Regulators are ready to do more to protect the banking system.
Treasury Secretary Janet Yellen told a subcommittee of the House Appropriations Committee Thursday (March 23): “Certainly, we would be prepared to take additional actions if warranted,” Bloomberg reported Thursday.
That statement was added to remarks that were otherwise largely similar to those Yellen delivered to a Senate hearing a day earlier, in which she said that Treasury officials had not considered a temporary expansion of federal insurance to all U.S. bank accounts, adding that this would require congressional legislation, according to the report.
Those remarks had shaken investors Wednesday (March 22), and the statement about taking additional actions seemed to be aimed at reassuring them, the report said.
In the wake of this month’s collapses of banks that faced rapid withdrawals of large amounts of deposits by anxious customers, investors are closely watching regulators’ remarks on the likelihood of the extension of federal deposit insurance, per the report.
It was reported Monday (March 20) that federal officials were examining ways to expand deposit protections to halt a possible financial meltdown.
Staff members at the U.S. Treasury Department were studying whether regulators have the authority to temporarily insure deposits above the traditional $250,000 limit without congressional approval, Bloomberg reported Monday.
The report comes amid a flurry of activity among legislators around the collapses of Silicon Valley Bank and Signature Bank, both of which were taken over by the Federal Deposit Insurance Corporation (FDIC) this month.
Reps.
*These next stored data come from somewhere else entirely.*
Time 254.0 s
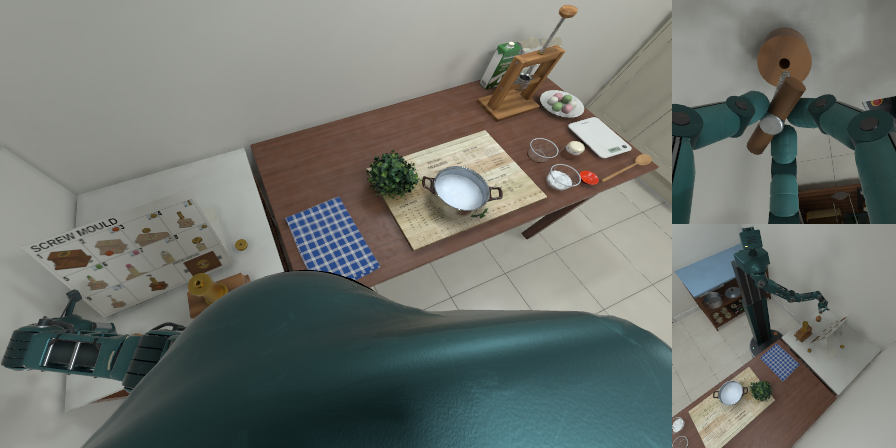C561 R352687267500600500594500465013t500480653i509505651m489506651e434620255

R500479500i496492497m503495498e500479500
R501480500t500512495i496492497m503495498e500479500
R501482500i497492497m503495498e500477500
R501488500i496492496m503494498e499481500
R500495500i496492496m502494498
Patrick McHenry and French Hill, the chair and vice chairman of the House Financial Services Committee, wrote to the President Joe Biden administration Wednesday, demanding detailed information on the response to the bank failures.
McHenry of North Carolina and Hill of Arkansas also wrote to Yellen, asking for more clarification on the government’s decision to declare the banks a “systemic risk” when announcing the takeover.
The House Financial Service Committee has scheduled a hearing on the banking crisis for Wednesday (March 29).
The committee is set to hear from Martin Gruenberg, chair of the board of directors at the FDIC; Michael S. Barr, vice chair for supervisors at the Federal Reserve’s board of governors; and Nellie Liang, the Treasury Department’s undersecretary for domestic finance.